Up 事例:教員免許更新制と更新講習 作成: 2007-06-26
更新: 2007-06-26


    今月20日 (2007-06-20) に,いわゆる教育改革関連3法 (学校教育法,地方教育行政法,教員免許法及び教育公務員特例法の各改正法) が成立した。

    このうちの教員免許法教育公務員特例法の改正により,今後つぎのようになる:

    • これまで終身制だった教員免許が,有効期間10年の更新制になる。
    • 期限前に30時間以上の更新講習を受け,修了を認定されることで,免許が更新される。
    • 校長・教頭,勤務実績が優良な教員は,更新講習が免除される。
    • 指導力不足と認定され,その後の研修でも改善されなかったとして分限免職処分を受けた教員は,免許失効となる。

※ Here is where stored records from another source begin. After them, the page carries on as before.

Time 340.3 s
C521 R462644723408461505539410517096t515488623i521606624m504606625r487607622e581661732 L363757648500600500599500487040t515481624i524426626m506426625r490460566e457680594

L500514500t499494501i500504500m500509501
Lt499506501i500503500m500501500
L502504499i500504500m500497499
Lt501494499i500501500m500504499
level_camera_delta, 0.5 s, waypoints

    ここには,「更新講習」が重要な装置として位置づけられている。
    したがって,これの法制化は,本来つぎの研究・議論を経たものでなければならなかった:

    • 「更新講習」に実質的な働きはあるか?
    • 「更新講習」は実施可能か (費用対効果比的に成り立つものなのか) ?


    <現場にいて現場を知る者>の意見は,つぎのようになる:

    • 「多人数相手の30時間の講習 (=5日間座学コース) で<教員の指導力>判定」などナンセンス。 ── 実質的な講習など,立ち得ない。

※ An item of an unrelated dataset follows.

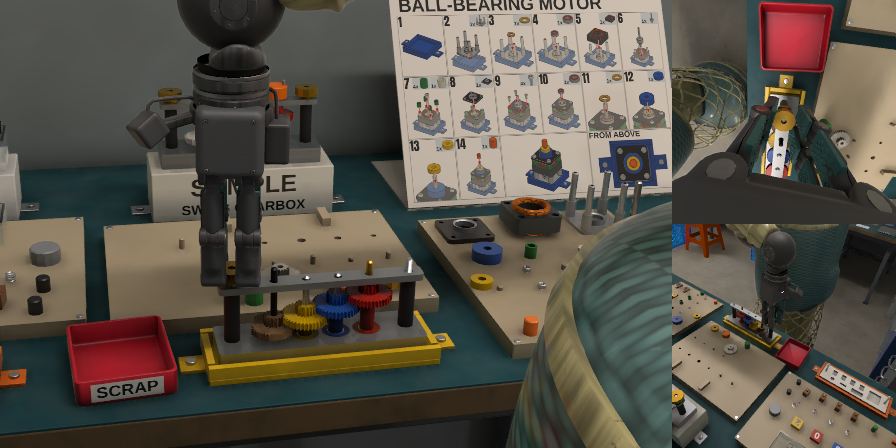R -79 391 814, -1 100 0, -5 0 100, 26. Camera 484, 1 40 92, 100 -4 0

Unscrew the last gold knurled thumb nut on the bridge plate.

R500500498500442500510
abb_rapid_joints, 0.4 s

        現に,法制化においては,免許更新可否の基準を示すこともできていない。

    • 「更新講習」は,費用対効果比的に成り立つものではない。



    しかし,素人考えの「更新講習」を,同じ素人で決めてしまう。
    「教員に対する信頼を確保するための厳格なシステムづくり」を謳いつつ,形骸化前提でなければ実施できない無理なプログラムをつくる。
    この無理は,研究と議論の中で明らかにされてくるものなのだが,この研究と議論をいまの行政は無用物/やっかいもの扱いして,無しにする。

    素人は,自分を素人とは思わない。
    自分を素人と思わない者は,学ぶ姿勢を持たない。道理を聴く耳をもたない。
    素人による政策づくりの常態化は,ひじょうに厄介な問題なのである。